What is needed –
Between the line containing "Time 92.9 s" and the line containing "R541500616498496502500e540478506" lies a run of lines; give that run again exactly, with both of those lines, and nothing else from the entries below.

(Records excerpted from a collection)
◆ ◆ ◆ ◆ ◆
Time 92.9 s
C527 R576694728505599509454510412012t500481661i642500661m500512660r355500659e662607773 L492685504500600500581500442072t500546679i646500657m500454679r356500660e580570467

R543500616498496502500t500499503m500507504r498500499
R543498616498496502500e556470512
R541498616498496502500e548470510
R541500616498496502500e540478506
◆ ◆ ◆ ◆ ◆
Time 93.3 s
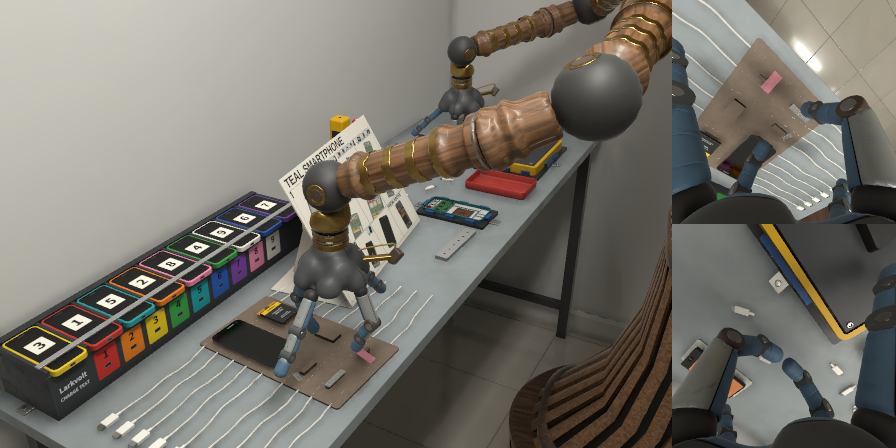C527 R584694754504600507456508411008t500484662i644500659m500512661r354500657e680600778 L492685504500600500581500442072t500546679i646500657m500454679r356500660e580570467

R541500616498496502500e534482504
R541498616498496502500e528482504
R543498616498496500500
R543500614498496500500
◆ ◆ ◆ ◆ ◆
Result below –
Time 92.9 s
C527 R576694728505599509454510412012t500481661i642500661m500512660r355500659e662607773 L492685504500600500581500442072t500546679i646500657m500454679r356500660e580570467

R543500616498496502500t500499503m500507504r498500499
R543498616498496502500e556470512
R541498616498496502500e548470510
R541500616498496502500e540478506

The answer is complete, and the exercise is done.